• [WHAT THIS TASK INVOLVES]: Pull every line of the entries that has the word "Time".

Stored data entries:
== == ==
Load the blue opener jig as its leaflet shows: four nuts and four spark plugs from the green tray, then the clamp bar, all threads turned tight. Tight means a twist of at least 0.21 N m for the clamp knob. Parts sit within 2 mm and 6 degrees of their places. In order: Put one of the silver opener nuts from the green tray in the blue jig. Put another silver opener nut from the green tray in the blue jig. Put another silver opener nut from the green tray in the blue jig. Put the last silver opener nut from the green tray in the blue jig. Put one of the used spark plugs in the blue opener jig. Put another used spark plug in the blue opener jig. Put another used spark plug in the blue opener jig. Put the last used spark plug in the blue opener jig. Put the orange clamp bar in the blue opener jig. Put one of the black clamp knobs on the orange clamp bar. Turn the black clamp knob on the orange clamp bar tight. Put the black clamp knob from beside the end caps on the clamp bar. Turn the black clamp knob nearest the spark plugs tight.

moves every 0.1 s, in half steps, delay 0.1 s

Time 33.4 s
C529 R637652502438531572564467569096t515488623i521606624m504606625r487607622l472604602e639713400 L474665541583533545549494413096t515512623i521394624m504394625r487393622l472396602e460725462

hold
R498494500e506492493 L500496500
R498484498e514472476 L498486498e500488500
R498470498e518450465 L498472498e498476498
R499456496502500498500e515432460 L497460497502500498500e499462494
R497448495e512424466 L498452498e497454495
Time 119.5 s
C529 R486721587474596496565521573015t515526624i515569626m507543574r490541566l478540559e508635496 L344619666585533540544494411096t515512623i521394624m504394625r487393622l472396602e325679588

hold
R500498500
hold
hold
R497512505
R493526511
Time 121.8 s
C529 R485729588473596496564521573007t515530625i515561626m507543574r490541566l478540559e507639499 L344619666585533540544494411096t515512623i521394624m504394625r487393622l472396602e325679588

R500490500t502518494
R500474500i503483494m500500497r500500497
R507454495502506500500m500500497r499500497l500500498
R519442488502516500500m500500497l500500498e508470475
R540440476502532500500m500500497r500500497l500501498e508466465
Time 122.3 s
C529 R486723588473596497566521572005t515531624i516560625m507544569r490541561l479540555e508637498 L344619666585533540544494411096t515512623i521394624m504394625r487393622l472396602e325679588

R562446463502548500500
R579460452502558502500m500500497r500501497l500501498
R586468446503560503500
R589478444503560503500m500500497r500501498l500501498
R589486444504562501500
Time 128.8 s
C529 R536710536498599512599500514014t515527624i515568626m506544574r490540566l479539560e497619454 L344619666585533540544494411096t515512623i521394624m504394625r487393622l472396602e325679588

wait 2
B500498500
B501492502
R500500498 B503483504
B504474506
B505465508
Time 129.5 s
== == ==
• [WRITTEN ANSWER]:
Time 33.4 s
Time 119.5 s
Time 121.8 s
Time 122.3 s
Time 128.8 s
Time 129.5 s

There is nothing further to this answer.